O Chega é um partido fascista? Não me parece que seja correto descrever o partido de André Ventura como fascista, embora alguns dos seus membros e apoiantes possam merecer tal epíteto. É antes um movimento umbrella de cariz populista e nativista, que junta descontentes de várias proveniências, incluindo desiludidos do PSD e do CDS, libertários anti-Estado (ou anti-Fisco), velhos salazaristas e saudosistas do Império, lobbies evangélicos e grupos nacionalistas. Quiçá haverá até um ou dois miguelistas nas suas fileiras, entre outras pessoas que convivem mal com a modernidade e com a sociedade aberta das últimas décadas.

O facto de existir esta amálgama explica algumas contradições no discurso do partido. Por exemplo, por um lado o Chega defende  a liberalização da economia e a continuação da pertença à União Europeia, mas ao mesmo tempo procura estabelecer laços com figuras como Marine Le Pen, que defende um estado forte e quer destruir o projeto europeu como o conhecemos.

Há outras contradições, é certo, como no tema do racismo. Ventura jura a pés juntos que não é racista, mas ao mesmo tempo profere tiradas xenófobas, tece generalizações sobre comunidades inteiras e propõe até medidas de confinamento forçado para algumas.

O mais curioso é que o discurso do Chega pretende ser “antissistema”, mas serve sobretudo para defender os interesses dos poderes económicos que compõem esse mesmo ‘sistema’, procurando virar pobres contra pobres. Por exemplo, enquanto andamos distraídos com a alegada “subsidiodependência” dos ciganos, não nos lembramos de alguns negócios ruinosos protagonizados por privados, que estão a ser pagos pelos contribuintes portugueses. O prejuízo causado por tais negociatas é incomensuravelmente superior ao que decorre do eventual pagamento indevido de prestações sociais a pessoas de etnia cigana, mas essas e outras alegadas falhas do estado social adquirem uma relevância  superior no discurso do Chega, juntamente com alusões vagas à “corrupção”.

Dito isto, embora defenda a alteração da Constituição e a criação da “IV República”, o Chega não constitui uma ameaça séria à ordem vigente, pela simples razão de que os fatores que explicam a sua ascensão são os mesmos que limitam o seu crescimento acima de certo patamar. Nomeadamente o discurso populista e politicamente incorreto, o estilo pouco ortodoxo do seu líder, o flirt com a extrema-direita e as posições controversas. Com as devidas diferenças, o mesmo acontece com o Bloco de Esquerda, no extremo ideológico oposto.

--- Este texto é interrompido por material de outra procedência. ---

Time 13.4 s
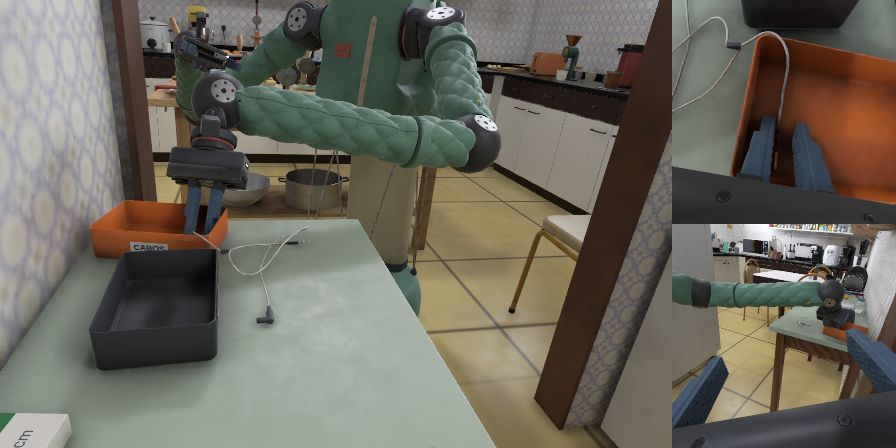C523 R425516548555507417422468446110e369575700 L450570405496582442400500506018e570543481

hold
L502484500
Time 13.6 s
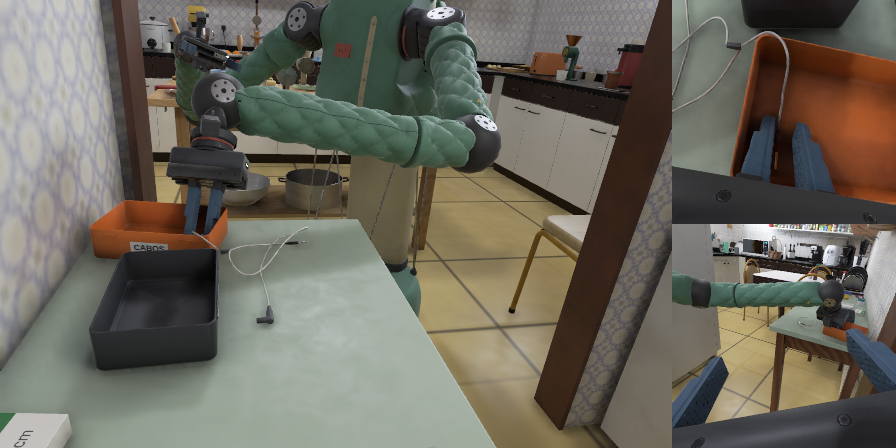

Porém, tal como o Bloco, o Chega terá agora oportunidade de participar no jogo do poder, no seu caso como possível aliado do PSD, o que vai contribuir para a polarização ideológica e para a criação de dois grandes blocos na política portuguesa. À semelhança do que tem acontecido em países como os EUA, esta polarização terá efeitos negativos na qualidade da nossa democracia, impedindo consensos e colocando os dois grandes partidos – PS e PSD – na dependência de aliados radicais.

É certo que este movimento no sentido da polarização teve início com António Costa, em 2015, quando levou o Bloco e o PCP para o arco da governação. Mas ao fazer um acordo com o Chega nos Açores, Rui Rio perdeu uma oportunidade de ouro para demonstrar que os princípios personalistas que estão no ADN do PSD são mais importantes do que as considerações táticas do momento. O que é pena, porque a política feita de acordo com princípios costuma ser o melhor antídoto contra o populismo.